Слабел святой Серафим телесно, отдавая дань естеству. Но это не влияло на светлый дух его. Поэтому он не только сохранял всю свежесть естественных способностей, но именно в последние два года своей жизни удостоился и самого великого явления Божией Матери, и открыл Мотовилову чудное и преславное благодатное свое состояние, просветившись несозданным светом во время беседы с ним зимою 1831 года. Но это нельзя назвать «последними» днями. Поэтому расскажем несколько о событиях, именно предпоследних в его жизни.
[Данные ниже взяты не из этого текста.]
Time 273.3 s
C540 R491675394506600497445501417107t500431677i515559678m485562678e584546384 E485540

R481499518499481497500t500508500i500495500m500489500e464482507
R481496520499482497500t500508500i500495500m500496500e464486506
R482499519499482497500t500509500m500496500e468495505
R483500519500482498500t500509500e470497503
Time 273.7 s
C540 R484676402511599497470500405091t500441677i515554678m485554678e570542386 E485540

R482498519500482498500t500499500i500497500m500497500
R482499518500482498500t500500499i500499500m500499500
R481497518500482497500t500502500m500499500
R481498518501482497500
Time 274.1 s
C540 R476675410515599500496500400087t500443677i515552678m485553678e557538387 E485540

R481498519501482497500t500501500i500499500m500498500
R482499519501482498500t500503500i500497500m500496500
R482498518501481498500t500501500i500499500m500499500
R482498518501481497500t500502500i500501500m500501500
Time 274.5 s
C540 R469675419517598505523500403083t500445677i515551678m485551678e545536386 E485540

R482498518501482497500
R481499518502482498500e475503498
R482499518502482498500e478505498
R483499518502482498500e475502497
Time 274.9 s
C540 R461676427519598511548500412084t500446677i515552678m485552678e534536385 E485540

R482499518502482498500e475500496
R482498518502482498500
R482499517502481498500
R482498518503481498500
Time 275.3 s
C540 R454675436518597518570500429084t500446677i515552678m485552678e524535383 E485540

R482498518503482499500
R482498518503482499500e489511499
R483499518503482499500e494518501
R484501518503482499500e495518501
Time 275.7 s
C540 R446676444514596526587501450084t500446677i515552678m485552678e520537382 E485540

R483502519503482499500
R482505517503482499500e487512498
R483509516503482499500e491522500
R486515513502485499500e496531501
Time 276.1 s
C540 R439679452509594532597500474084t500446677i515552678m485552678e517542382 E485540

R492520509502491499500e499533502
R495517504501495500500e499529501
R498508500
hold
Обычно жизнеописатели останавливаются прежде всего на факте посещения преподобного Серафима епархиальным архиереем Тамбовским. И действительно, достойно умиления поведение святого старца в этом случае. В августе 1832 года приехал в Саровскую обитель епископ Арсений — впоследствии митрополит Киевский (скончался в 1876 году). Святой старец был в это время в пустыньке. Но, узнав, что прибыл новый архипастырь, почел долгом прийти в монастырь, чтобы встретить святителя вместе со всеми. А после встречи снова воротиться в пустыньку. Осмотрев монастырь, архиерей пожелал посетить старца и в его пустыньке. Отец Серафим в это время занимался обкладыванием берега камнями... Так до последних дней трудился подвижник... Как только он увидел приближавшегося архиерея, тотчас же оставил работу и бросился в ноги к нему, прося благословения... Какое смирение святого... Архиерей попросил показать ему жилище, «пустыньку среди пустыни». — «Хорошо, батюшка», — смиренно и послушно ответил старец, называя Владыку таким простым и задушевным именем — «батюшка». Осмотрев простое убранство кельи, епископ Арсений попросил показать ему сокровенное уединение святого молитвенника: оно было за печью, и архиерею уже сообщили о том раньше. К ней и направился Владыка.
— Не ходи, батюшка, — кротко останавливал его отец Серафим, — замараешься.